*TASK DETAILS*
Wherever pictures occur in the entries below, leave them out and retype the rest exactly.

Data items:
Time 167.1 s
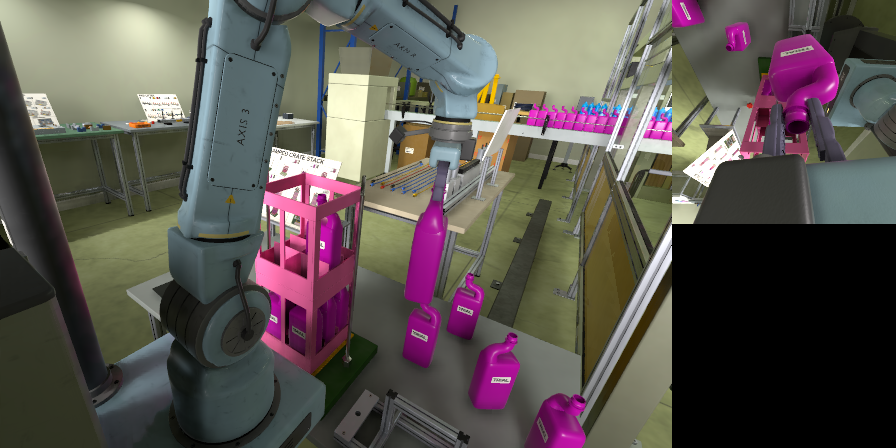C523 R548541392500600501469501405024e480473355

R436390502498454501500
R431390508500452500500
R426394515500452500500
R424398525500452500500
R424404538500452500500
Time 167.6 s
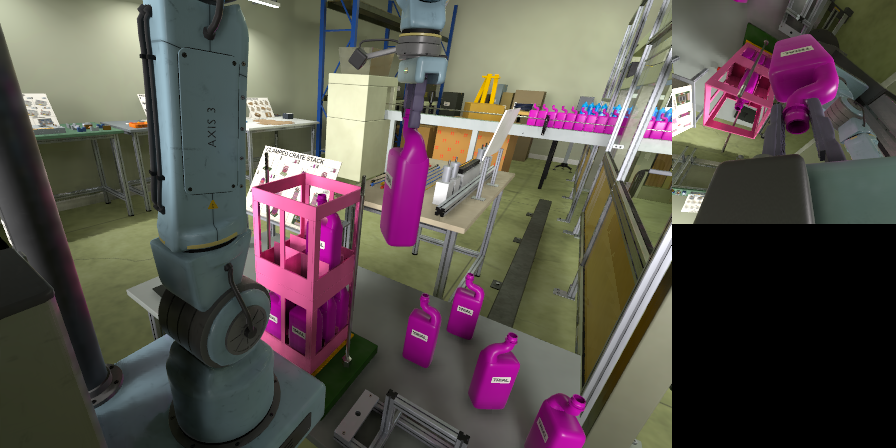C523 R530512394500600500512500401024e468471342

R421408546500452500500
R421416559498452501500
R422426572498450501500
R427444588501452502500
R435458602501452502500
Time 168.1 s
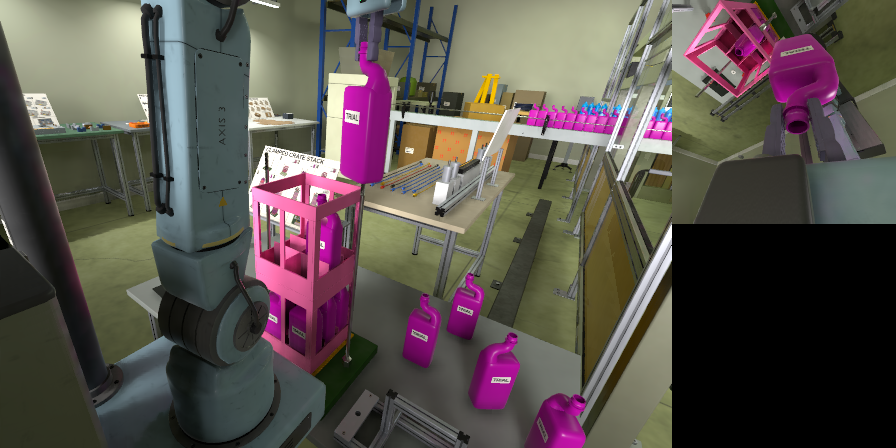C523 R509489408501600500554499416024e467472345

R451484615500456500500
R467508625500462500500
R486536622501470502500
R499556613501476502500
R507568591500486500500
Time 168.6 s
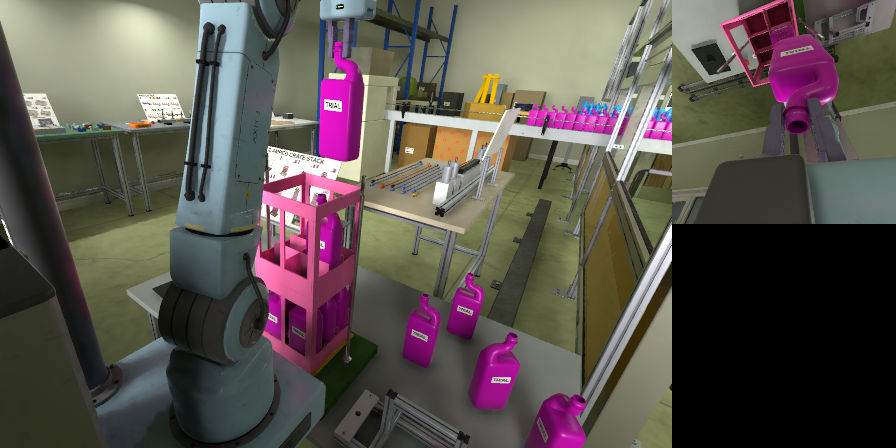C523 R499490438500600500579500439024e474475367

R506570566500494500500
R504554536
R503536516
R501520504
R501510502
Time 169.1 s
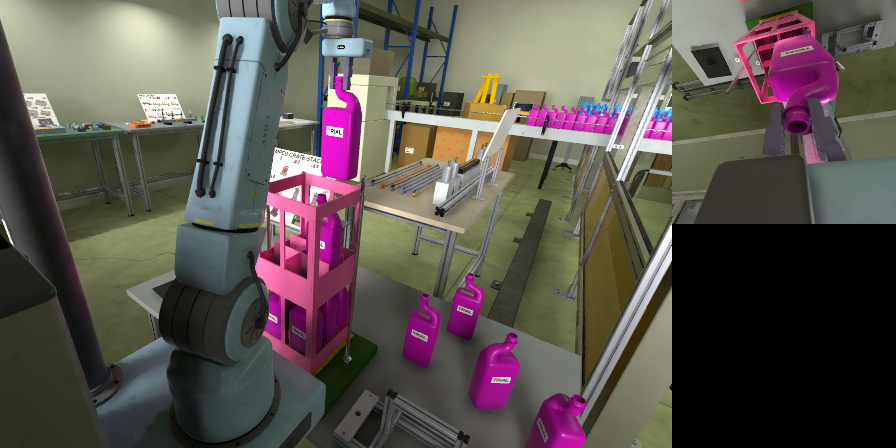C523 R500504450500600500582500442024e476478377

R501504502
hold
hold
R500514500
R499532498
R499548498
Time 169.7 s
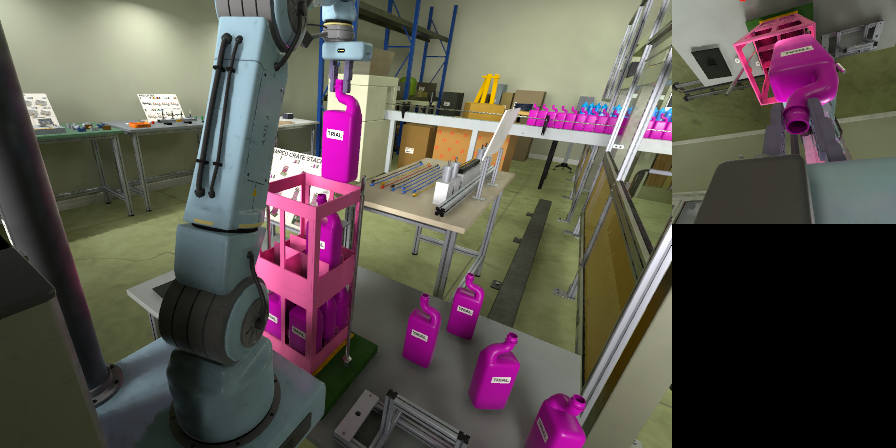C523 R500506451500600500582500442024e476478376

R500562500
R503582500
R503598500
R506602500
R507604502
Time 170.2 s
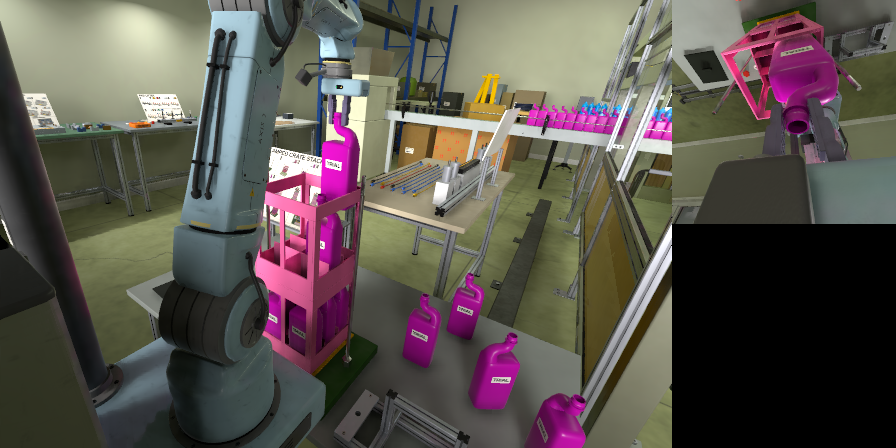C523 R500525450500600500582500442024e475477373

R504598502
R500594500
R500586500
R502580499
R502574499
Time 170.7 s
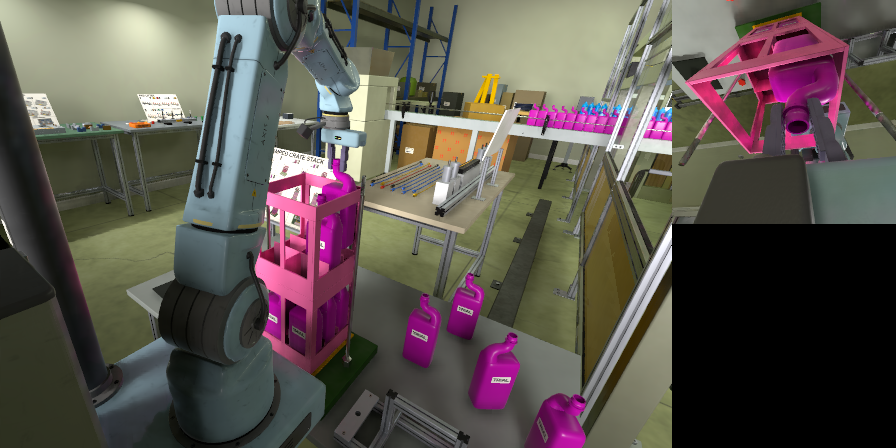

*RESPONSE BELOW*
Time 167.1 s
C523 R548541392500600501469501405024e480473355

R436390502498454501500
R431390508500452500500
R426394515500452500500
R424398525500452500500
R424404538500452500500
Time 167.6 s
C523 R530512394500600500512500401024e468471342

R421408546500452500500
R421416559498452501500
R422426572498450501500
R427444588501452502500
R435458602501452502500
Time 168.1 s
C523 R509489408501600500554499416024e467472345

R451484615500456500500
R467508625500462500500
R486536622501470502500
R499556613501476502500
R507568591500486500500
Time 168.6 s
C523 R499490438500600500579500439024e474475367

R506570566500494500500
R504554536
R503536516
R501520504
R501510502
Time 169.1 s
C523 R500504450500600500582500442024e476478377

R501504502
hold
hold
R500514500
R499532498
R499548498
Time 169.7 s
C523 R500506451500600500582500442024e476478376

R500562500
R503582500
R503598500
R506602500
R507604502
Time 170.2 s
C523 R500525450500600500582500442024e475477373

R504598502
R500594500
R500586500
R502580499
R502574499
Time 170.7 s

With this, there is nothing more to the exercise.